Down 3–0 in the series, the Reds started staff ace Paul Derringer in the fourth game, hoping to extend the series. Derringer pitched a complete game in the first game of the series in a 2–1 loss. The Yankees started Oral Hildebrand for the fourth game. Hildebrand pitched four innings of shutout ball, allowing only two hits and striking out three before handing the ball off to Steve Sundra in the fifth inning in a 0–0 game.

The Yankees finally broke the scoreless tie in the top of the 7th inning, as Charlie Keller led the inning off with his third home run of the World Series, giving New York a 1–0 lead. After getting Joe DiMaggio to fly out to left field, the Yankees Bill Dickey hit his second home run of the series, extending the lead to 2–0.
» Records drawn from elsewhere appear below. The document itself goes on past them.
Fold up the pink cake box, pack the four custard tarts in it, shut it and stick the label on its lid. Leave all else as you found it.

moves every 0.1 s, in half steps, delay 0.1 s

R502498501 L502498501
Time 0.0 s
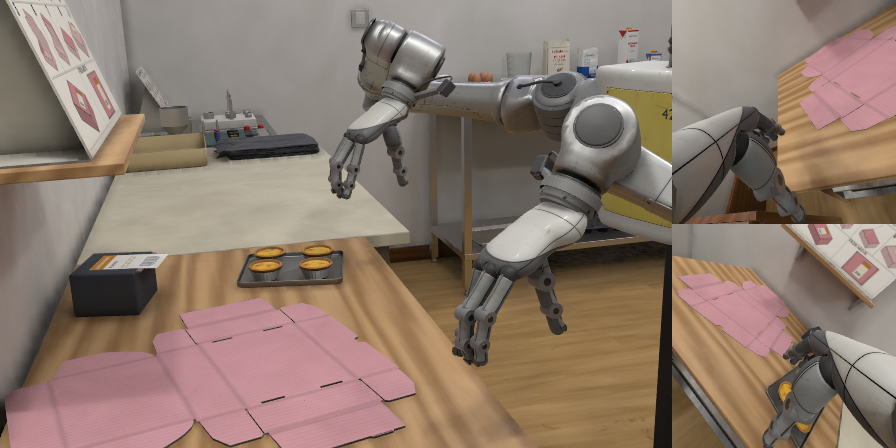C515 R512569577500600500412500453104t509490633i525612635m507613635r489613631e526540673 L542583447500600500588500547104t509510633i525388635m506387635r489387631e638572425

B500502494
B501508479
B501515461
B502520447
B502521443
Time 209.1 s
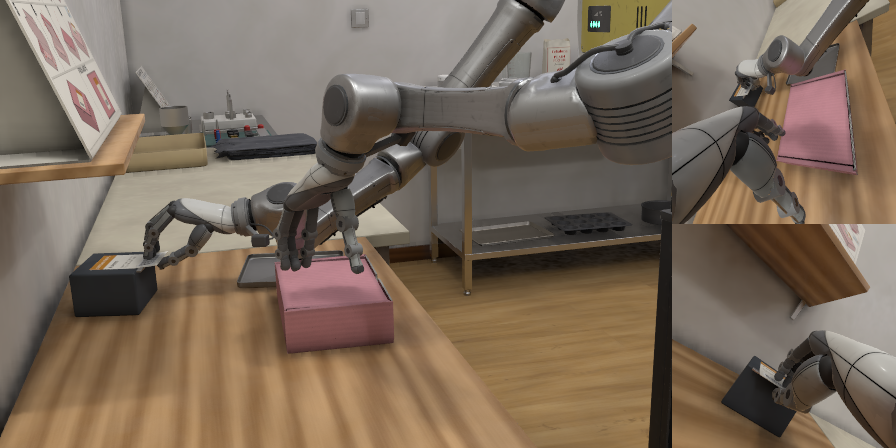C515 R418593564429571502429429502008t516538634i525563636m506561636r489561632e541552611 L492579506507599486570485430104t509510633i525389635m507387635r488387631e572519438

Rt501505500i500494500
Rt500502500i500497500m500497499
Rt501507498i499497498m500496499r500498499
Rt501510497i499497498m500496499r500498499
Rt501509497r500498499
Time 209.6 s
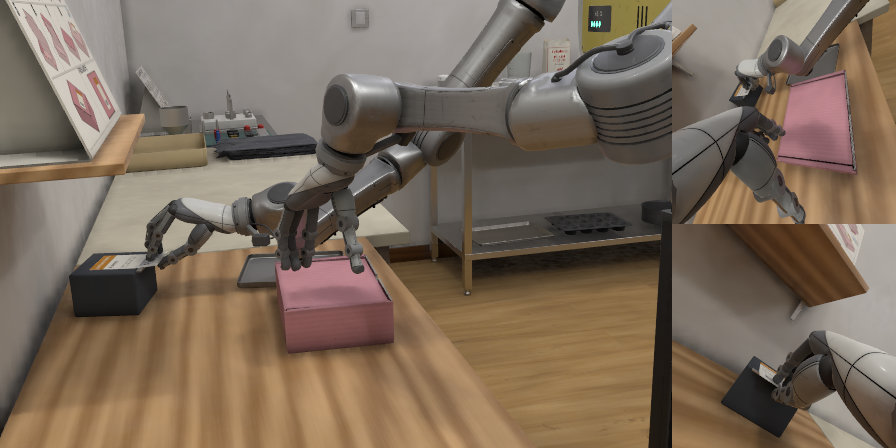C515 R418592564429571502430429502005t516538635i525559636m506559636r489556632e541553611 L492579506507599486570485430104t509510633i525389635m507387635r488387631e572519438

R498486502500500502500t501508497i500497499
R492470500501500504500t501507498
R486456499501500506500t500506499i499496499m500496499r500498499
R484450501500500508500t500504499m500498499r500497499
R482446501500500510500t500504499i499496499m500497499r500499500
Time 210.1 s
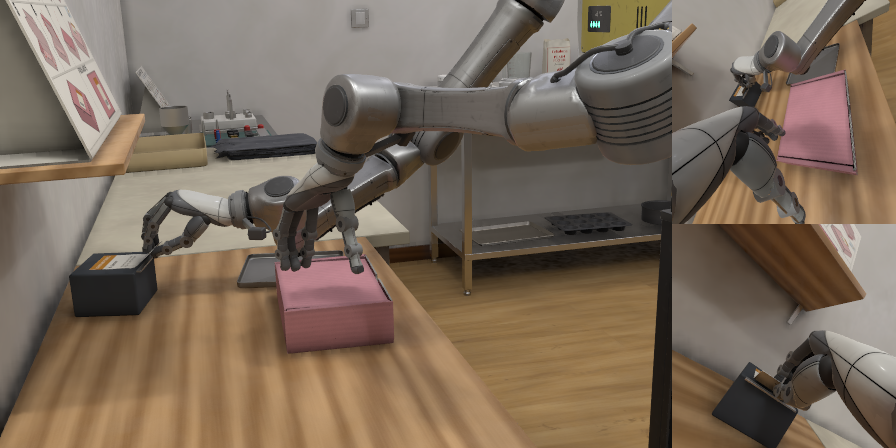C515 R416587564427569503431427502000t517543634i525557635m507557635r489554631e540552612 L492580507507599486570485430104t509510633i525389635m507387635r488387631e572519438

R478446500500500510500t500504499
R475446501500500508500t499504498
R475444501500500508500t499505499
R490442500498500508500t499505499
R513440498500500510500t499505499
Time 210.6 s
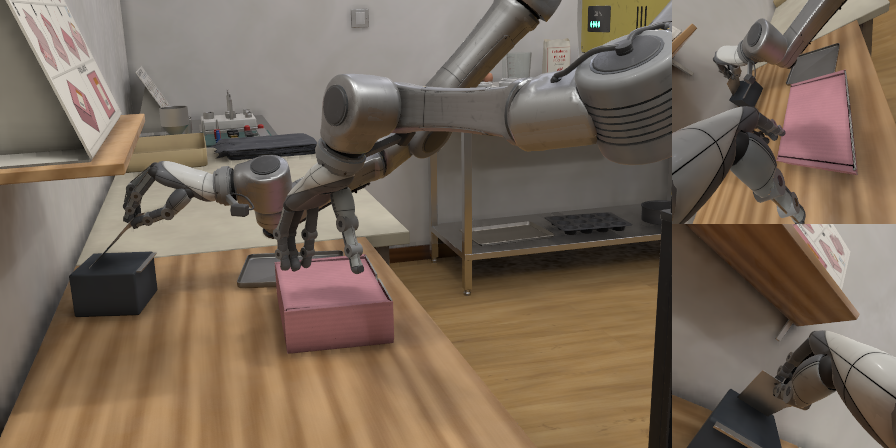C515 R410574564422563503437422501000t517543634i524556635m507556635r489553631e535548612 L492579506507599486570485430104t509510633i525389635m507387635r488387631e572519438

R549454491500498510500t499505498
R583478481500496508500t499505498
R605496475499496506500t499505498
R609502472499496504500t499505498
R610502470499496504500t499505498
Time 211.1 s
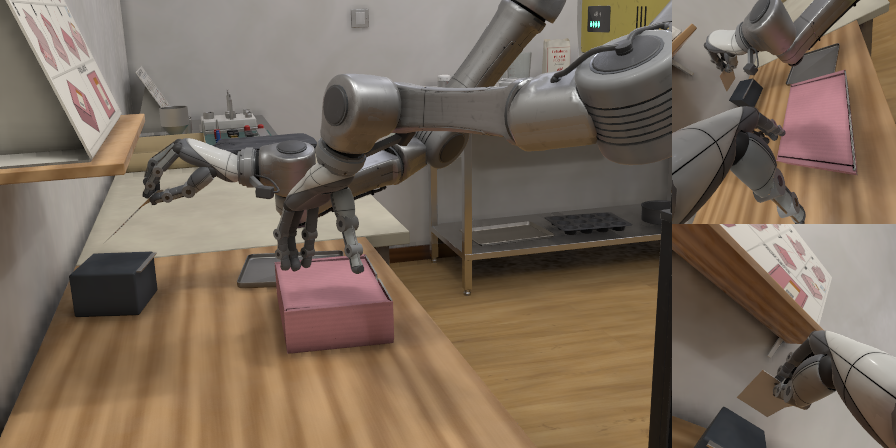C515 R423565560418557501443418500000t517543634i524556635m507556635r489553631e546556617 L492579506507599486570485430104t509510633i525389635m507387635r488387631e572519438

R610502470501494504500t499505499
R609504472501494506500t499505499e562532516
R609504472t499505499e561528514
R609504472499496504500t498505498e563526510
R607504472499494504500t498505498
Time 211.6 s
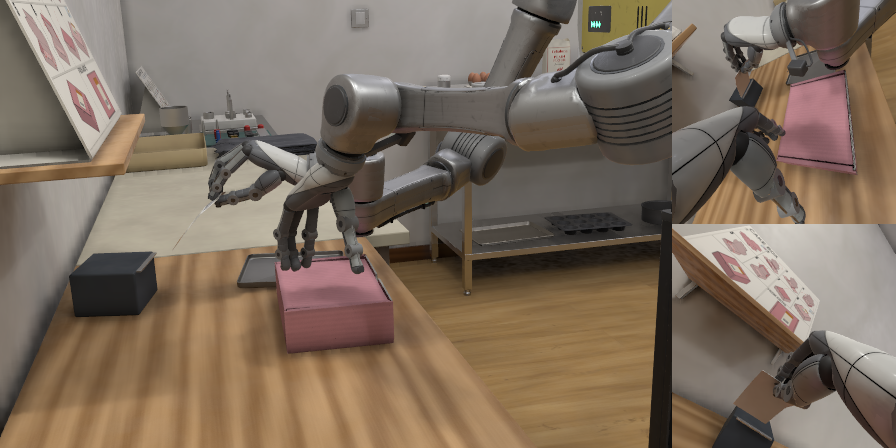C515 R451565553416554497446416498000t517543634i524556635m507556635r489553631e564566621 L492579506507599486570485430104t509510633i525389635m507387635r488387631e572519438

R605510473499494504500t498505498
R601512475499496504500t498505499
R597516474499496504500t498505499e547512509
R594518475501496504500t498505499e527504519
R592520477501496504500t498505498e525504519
In the bottom of the 7th inning, the Reds Frank McCormick led the inning off with a grounder to third base, however, Red Rolfe made a fielding error, putting McCormick on first base. After Ernie Lombardi struck out, Al Simmons hit a double to deep left-center field, moving McCormick to third base. Next, Wally Berger hit a grounder to Yankees shortstop Frankie Crosetti, who threw Berger out at first base, as McCormick came into score, cutting New York's lead to 2–1. With two outs, Billy Myers walked, putting runners at first and second base with Paul Derringer due up. The Reds decided to pinch hit for Derringer, as Willard Hershberger went up to bat in his place. Hershberger then hit a short fly ball to center field, which dropped for a single, allowing Simmons to score and tying the game 2–2 while Myers moved to third. The next Reds batter, Billy Werber, hit a line drive single to right field, giving Cincinnati their first lead of the game, as the Reds took a 3–2 lead.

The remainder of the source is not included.